As quickly as he could, Shin explained the situation to Enoki, t
o whom he had not been able to say a thing beforehand for fear of being overheard: he told the Japanese journalist that they had been kidnapped, that they were trying to escape, that they wanted to go to the U.S. embassy and were using meeting him as an excuse. The press conferences about voluntarily defecting had been lies; they could not bear to live in North Korea a day longer. As he spoke, Choi, sitting in the front seat, looked in the rearview mirror and spotted a white taxi following them. She made out, besides the Austrian driver, three Asian faces staring and pointing behind the windshield.
“Don’t look back,” she said tersely. “Something isn’t right.”
Shin and Enoki did just that, turning and looking over their shoulders. For a while Shin was quiet. “Go around the park,” he finally told the driver. Slowly they went around the quiet road lining the park. As other cars overtook them the white taxi, moving equally slowly, stayed behind them.
As Shin and Choi were racking their brains for a next move, their car pulled back onto the main road and a couple of cars slipped behind them, creating a buffer between them and the white taxi used by the North Koreans. Then, by pure luck, they were the last car to pass through the next intersection before the light turned red, leaving the white taxi behind.

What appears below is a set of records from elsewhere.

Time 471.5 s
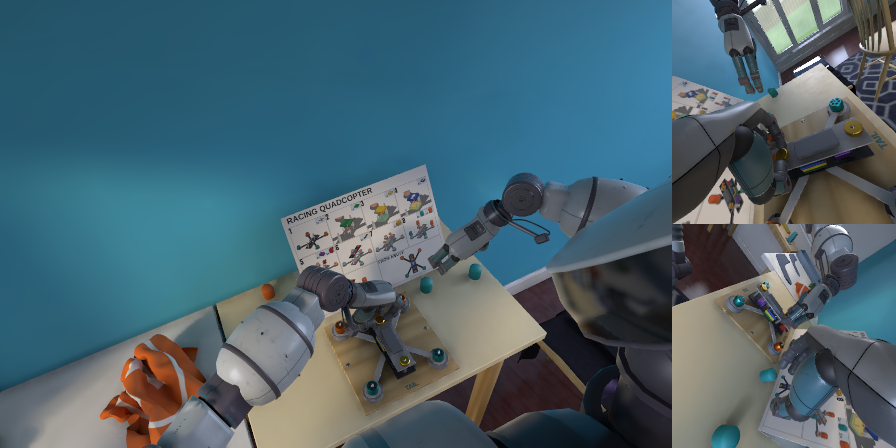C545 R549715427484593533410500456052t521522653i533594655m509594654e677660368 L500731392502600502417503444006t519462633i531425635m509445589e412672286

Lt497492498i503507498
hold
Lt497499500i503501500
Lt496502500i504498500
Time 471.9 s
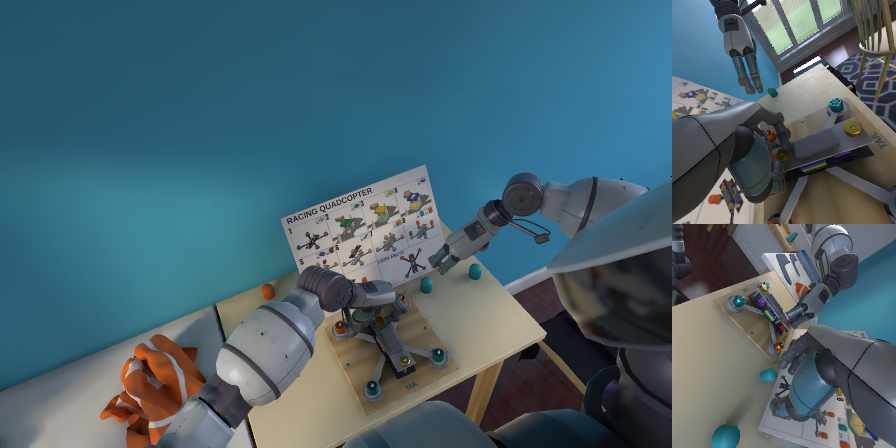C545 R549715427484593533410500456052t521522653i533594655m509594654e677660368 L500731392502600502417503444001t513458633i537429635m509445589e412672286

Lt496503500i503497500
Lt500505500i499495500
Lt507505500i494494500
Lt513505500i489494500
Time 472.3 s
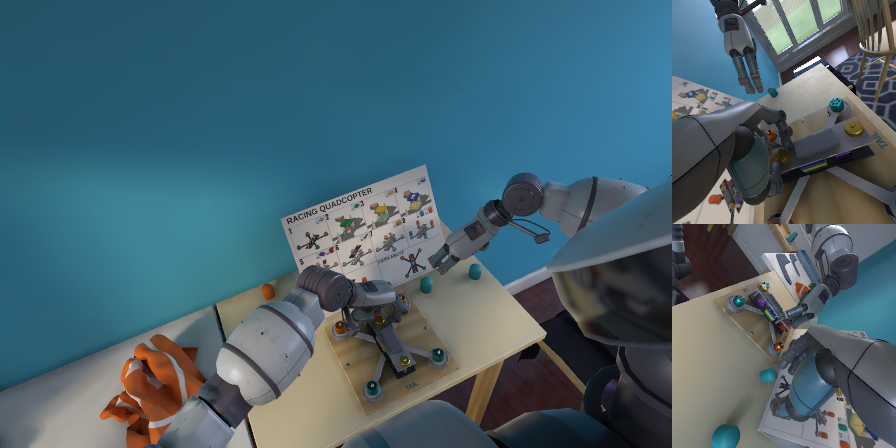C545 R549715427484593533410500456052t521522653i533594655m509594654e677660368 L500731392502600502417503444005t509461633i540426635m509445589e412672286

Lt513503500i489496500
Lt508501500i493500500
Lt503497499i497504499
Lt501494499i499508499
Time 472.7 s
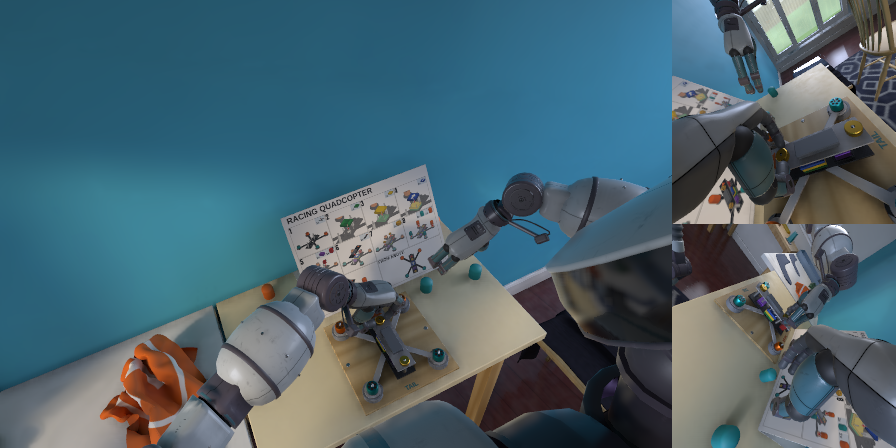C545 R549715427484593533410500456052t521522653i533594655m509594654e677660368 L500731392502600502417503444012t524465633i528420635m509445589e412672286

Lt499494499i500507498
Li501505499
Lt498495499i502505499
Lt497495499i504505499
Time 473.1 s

This was their chance. “We have to do it now,” Shin pleaded. “Please help us.”
Before Enoki could say anything the taxi’s radio crackled and the dispatcher’s voice asked the driver which way they were headed, so he could tell the other taxi in their “convoy.” Enoki-san was no stranger to drama; eight years earlier, while serving as Kyodo News’s bureau chief in war-torn Beirut, he had been one of two people accidentally shot in the head by the first secretary of the Japanese embassy; the other had died, but Enoki had survived. Now, without answering Shin, or indeed without translating the dispatcher’s question for him, Enoki pulled a fistful of money out of his pocket and leaned over the front seat to shove it in the driver’s hand. “Tell him we went the opposite direction,” he told the Austrian. The driver took the money and did just that. Shin and Choi, tingling with anticipation, excitedly shouted out, “U.S. Embassy!” The driver made a sharp turn.